I have been into aircraft basically since before I could walk...My father worked on aircraft at NAS/NARF Alameda....Around 1975-6 I started to buy AC magazines like Air Classics, and saw articles on the Unlimited racing, mainly in Reno, NV....wanted to go but had a lot on my plate...
My favorite airplane was the RB-51...A WW2 Mustang that had raced for years- modified a bit, then Ed Browning bought it and hired two Lockheed engineers to design modifications to it; Wings clipped, smaller cockpit and the really crazy mod; A Griffin 57 bomber engine with counter-rotating props.
A young man named Steve Hinton was flying it and winning a lot of the races- and in 1979 set the speed record for a recip aircraft at 499.018 MPH- bad weather limited the runs and performance. With better weather they believed the plane could hit 530.
At Reno that year, Steve was flying in an unlimited race when something went wrong- basically the shaft that drove the supercharger and the oil pump failed....the oil pressure controlled the prop pitch- this resulted in the props going to FLAT pitch (Like having a barn door on the front of the aircraft!)
Steve was trying to make an emergency runway, but RB-51 was being slowed and fell from the sky- his last words were 'Tell Karen I love her!" (His fiancée in the pits) The plane dropped below the end of the runway- Huge ball of fire and smoke....
His crew jumped in an old wagon (Parts chaser) and raced down the runway, clearing the 6-foot fence below the edge of the runway by driving off the end at high speed (Car was wrecked). They found he had survived!

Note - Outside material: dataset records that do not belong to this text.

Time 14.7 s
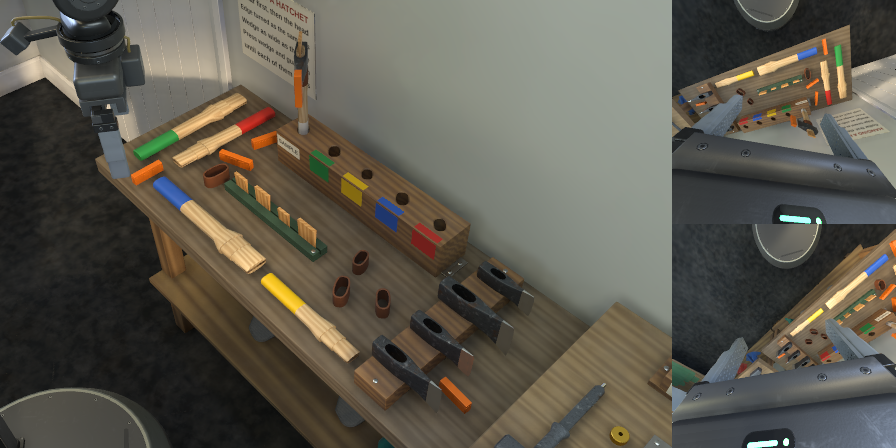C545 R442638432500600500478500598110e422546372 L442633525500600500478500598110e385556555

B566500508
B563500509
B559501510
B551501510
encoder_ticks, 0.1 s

The plane had hit a big boulder and the wings (Fuel tanks) had separated...The engine had pulled the fuselage clear of the fire- by the time it came to rest, the fuselage had disintegrated...The only aircraft part identifiable was the vert fin. Steve had several broken bones, but recovered. The fuselage on P-51s is well known to come apart in crashes, so the year before the crash they had strengthened the cockpit.
Painting I did in 1978 of the RB-51;
Several years later, he was back at Reno, flying a Super Corsair (With the Corncob/R-4360 engine)...He Won the trophy in 1985.
By the way, Steve married Karen, and had a son who, in 2009, became the youngest to win the Reno Championship (at 22)
[This message has been edited by cvxjet (edited 11-26-2022).]